Integrating Trisurf for 3D Mesh Comparison in Domain D

[member 428835]

Hi PF!

I have a 3D mesh generated via the trisurf function, where they each have different node numbers, but are both defined over the same domain $D$. See attachments for clear image.

If the surfaces are $f1$ and $f2$, I'd like to compute $\iint_D(f1-f2)^2$ where $D = [0,2]\times[0,2]$ . Any idea how?

 

[kreil]

Here is an example on how to do a double numerical integration:
http://www.mathworks.com/help/matlab/ref/trapz.html#buakefe-1_1

The idea is that you express the integrand as a matrix of values, then call trapz the first time operating on the rows, then take that result and integrate a second time operating on the columns.
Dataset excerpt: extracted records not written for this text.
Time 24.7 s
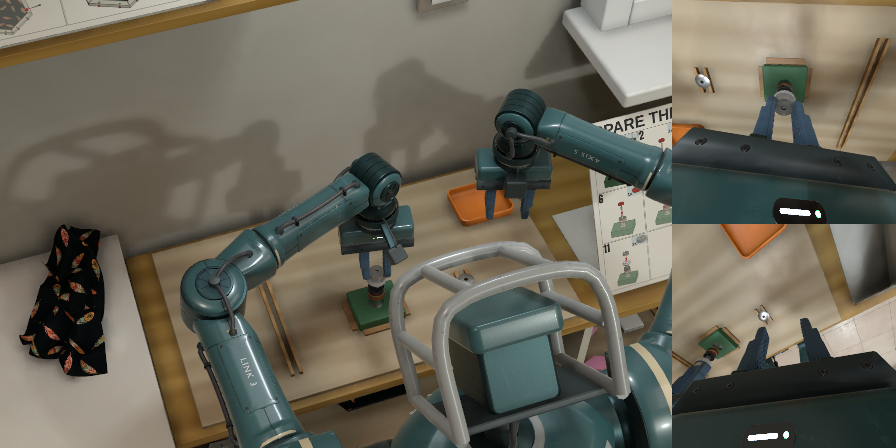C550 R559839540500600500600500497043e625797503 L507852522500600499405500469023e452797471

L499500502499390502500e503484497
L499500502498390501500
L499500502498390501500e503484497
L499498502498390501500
It looks something like this:

dx = 0.1;
dy = 0.1;
x = 0:dx:2;
y = 0:dy:2;
[X,Y] = meshgrid(x,y);   % create mesh
f1 = X.^2 + Y.^2;        % first surface defined on the mesh of (x,y) points
f2 = X.^2 + Y.^2 + 1;    % second surface
f = (f1 - f2).^2;        % integrand
Q = trapz(x,f,2);        % integrate wrt X
I = trapz(y,Q)           % integrate the result wrt Y

In this simple example you have the same surface separated vertically by 1 unit, so since the domain is a 2x2 square, you expect the integral to reproduce the volume of a 2x2x1 cube, which acts as a nice sanity check for the code above:

I =

    4

If the data you have for the surfaces is coarse, you can interpolate to define the surface on a finer mesh, then integrate the new surface.